大会前日の3月12日、(左から)結城はゆるちゃん、信太美月ちゃん、原田ゆかちゃんのスポナビ3人娘はマラソンEXPOのNIKEブースにやって来ました 【スポーツナビDo】

■3月12日(土)

 とうとうやって来ました名古屋ウィメンズマラソン。前日に名古屋入りしたスポナビ3人娘はその足でコースの簡単な下見のあと、スタート・ゴール地点でもあるナゴヤドームへ。ここではマラソンEXPOも開催されており、各メーカーの様々なブースが出展されています。

さっそくトレッドミルで遊びだす3人娘 【スポーツナビDo】

「Nike+ Run Club(NRC)」での練習をはじめ、この4カ月間、NIKEスタッフの皆さまに大変お世話になった3人娘。さっそくNIKEブースへと直行します。ここではシューズ、ウェア、タイツといった最新ギアの販売から、オフィシャルサポートランナーのトークショーや、トレッドミルで名古屋ウィメンズマラソンを疑似体験できるコーナーなど、イベントが盛りだくさんでした。

オススメの「パーソナルランクリニック」を体験 【スポーツナビDo】

 その中でも特にNIKEブースでおすすめしていたのが「パーソナルランクリニック」。ランニング専門スタッフがランニングフォームを動画撮影し、それをもとにアドバイスをしてくれるサービスです。というわけで、はゆるちゃんも体験したところ、まさに目からウロコ。普段自分の目ではなかなか確認できなかったフォームを動画で直に見て、その改善点をすぐにアドバイスしてくれるのですから、これは本番へ向けて大きなプラス効果となりましたね!

スタッフからのアドバイスに真剣に耳を傾ける3人娘、明日へのヒントをつかんだ!? 【スポーツナビDo】

 そんなこんなで日は沈み、夜はみんなで完走を誓い合いながら美味しい食事に舌鼓。スポナビ取材班はコソコソと2次会へと繰り出しましたが、ゆかちゃん、はゆるちゃん、美月ちゃんはもちろんレースへ向けてゆっくり就寝。翌日は朝7時半にホテルのロビーに集合です。

元気いっぱいにスタート!

「完走するぞー、オーッ!!」 【スポーツナビDo】

■3月13日(日)

 迎えたマラソン当日。曇り時々晴れ、最高気温13度。暑くもなく、寒くもなく、絶好のマラソン日和となりました!

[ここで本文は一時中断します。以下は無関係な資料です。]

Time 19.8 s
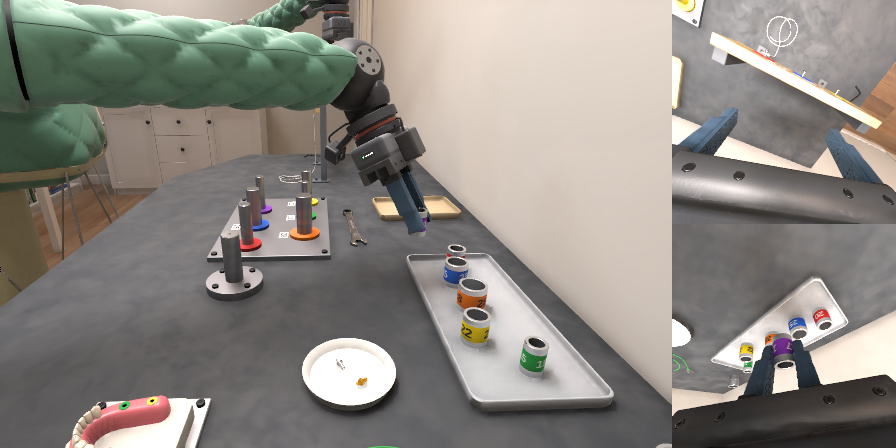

 ナゴヤドームに着くと、前日からあんなにテンション高めにはしゃいでいたはゆるちゃん、ゆかちゃんも緊張のためか口数が少ない。練習当初から右ヒザ痛に悩まされてきた美月ちゃんも「大丈夫かな……」と不安そうな表情です。

 それでもスタート10分前にはみんなで円陣を組んで気合注入。エリートランナーがスタートしてから1分後の午前9時11分、3人そろって元気いっぱいに駆け出していきました!

いよいよスタート、頑張れスポナビ3人娘!! 【スポーツナビDo】

16キロ地点、はゆるちゃん(左)とゆかちゃんはまだまだ元気いっぱい 【スポーツナビDo】

「最初は焦らないで、ゆっくりと!」

 NRCのMIDORIコーチのアドバイス通り、入りの5キロはゆっくり、ゆっくり、1キロ8分ペースで40分かけ仲良く3人で通過。前日からテンションの高すぎるはゆるちゃんが暴走してしまわないか……なんて心配していたわけですけど、うん、いいペースですよ。

 今回スポナビ取材班は16キロ過ぎ、20キロ付近、30キロ手前の3箇所で3人を待っていたわけですが、その1つ目のポイントである地下鉄・今池駅近く。やって来ました、ゆかちゃんとはゆるちゃんです。なんて言うのか、元気が余りまくってますね。これなら安心です。

美月、右ヒザが悲鳴……!

右ヒザが痛み出した美月ちゃん、それでも笑顔で「大丈夫」 【スポーツナビDo】

 一方、美月ちゃんの姿が見えません。実はスポナビ取材班が一番心配していたのが、美月ちゃんの右ヒザの具合でした。レース前には気丈に笑顔を見せてくれたのですけど、やはり早々にヒザが悲鳴を上げてしまいました。10キロまでは3人一緒に走っていたものの、そこから徐々に遅れ始めてしまったようです。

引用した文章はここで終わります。